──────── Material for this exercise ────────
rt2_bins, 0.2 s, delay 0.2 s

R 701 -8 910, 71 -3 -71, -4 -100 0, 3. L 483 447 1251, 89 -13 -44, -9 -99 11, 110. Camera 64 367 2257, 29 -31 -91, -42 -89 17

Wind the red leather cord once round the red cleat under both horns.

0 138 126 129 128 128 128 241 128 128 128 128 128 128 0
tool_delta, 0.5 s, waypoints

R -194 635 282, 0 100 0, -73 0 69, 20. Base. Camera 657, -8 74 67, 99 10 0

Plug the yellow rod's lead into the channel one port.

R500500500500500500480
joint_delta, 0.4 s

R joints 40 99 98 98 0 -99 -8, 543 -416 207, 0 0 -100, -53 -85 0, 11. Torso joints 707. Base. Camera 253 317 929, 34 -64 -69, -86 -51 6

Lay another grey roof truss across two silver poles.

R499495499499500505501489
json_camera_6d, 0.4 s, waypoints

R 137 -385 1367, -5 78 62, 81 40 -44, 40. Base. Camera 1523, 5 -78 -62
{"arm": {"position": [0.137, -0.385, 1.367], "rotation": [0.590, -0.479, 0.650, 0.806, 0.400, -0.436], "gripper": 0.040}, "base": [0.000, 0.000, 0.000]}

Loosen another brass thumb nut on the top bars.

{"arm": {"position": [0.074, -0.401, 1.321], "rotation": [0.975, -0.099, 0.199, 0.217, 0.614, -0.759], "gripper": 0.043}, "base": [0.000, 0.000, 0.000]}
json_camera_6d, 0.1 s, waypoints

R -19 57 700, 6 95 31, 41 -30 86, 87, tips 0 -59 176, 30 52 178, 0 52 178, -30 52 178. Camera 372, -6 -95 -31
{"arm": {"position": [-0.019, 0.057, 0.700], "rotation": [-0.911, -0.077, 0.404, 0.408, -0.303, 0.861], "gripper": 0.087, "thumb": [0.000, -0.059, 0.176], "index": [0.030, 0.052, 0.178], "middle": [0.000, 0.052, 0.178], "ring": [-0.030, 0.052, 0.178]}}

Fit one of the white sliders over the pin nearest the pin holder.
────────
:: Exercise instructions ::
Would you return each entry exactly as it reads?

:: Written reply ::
rt2_bins, 0.2 s, delay 0.2 s

R 701 -8 910, 71 -3 -71, -4 -100 0, 3. L 483 447 1251, 89 -13 -44, -9 -99 11, 110. Camera 64 367 2257, 29 -31 -91, -42 -89 17

Wind the red leather cord once round the red cleat under both horns.

0 138 126 129 128 128 128 241 128 128 128 128 128 128 0
tool_delta, 0.5 s, waypoints

R -194 635 282, 0 100 0, -73 0 69, 20. Base. Camera 657, -8 74 67, 99 10 0

Plug the yellow rod's lead into the channel one port.

R500500500500500500480
joint_delta, 0.4 s

R joints 40 99 98 98 0 -99 -8, 543 -416 207, 0 0 -100, -53 -85 0, 11. Torso joints 707. Base. Camera 253 317 929, 34 -64 -69, -86 -51 6

Lay another grey roof truss across two silver poles.

R499495499499500505501489
json_camera_6d, 0.4 s, waypoints

R 137 -385 1367, -5 78 62, 81 40 -44, 40. Base. Camera 1523, 5 -78 -62
{"arm": {"position": [0.137, -0.385, 1.367], "rotation": [0.590, -0.479, 0.650, 0.806, 0.400, -0.436], "gripper": 0.040}, "base": [0.000, 0.000, 0.000]}

Loosen another brass thumb nut on the top bars.

{"arm": {"position": [0.074, -0.401, 1.321], "rotation": [0.975, -0.099, 0.199, 0.217, 0.614, -0.759], "gripper": 0.043}, "base": [0.000, 0.000, 0.000]}
json_camera_6d, 0.1 s, waypoints

R -19 57 700, 6 95 31, 41 -30 86, 87, tips 0 -59 176, 30 52 178, 0 52 178, -30 52 178. Camera 372, -6 -95 -31
{"arm": {"position": [-0.019, 0.057, 0.700], "rotation": [-0.911, -0.077, 0.404, 0.408, -0.303, 0.861], "gripper": 0.087, "thumb": [0.000, -0.059, 0.176], "index": [0.030, 0.052, 0.178], "middle": [0.000, 0.052, 0.178], "ring": [-0.030, 0.052, 0.178]}}

Fit one of the white sliders over the pin nearest the pin holder.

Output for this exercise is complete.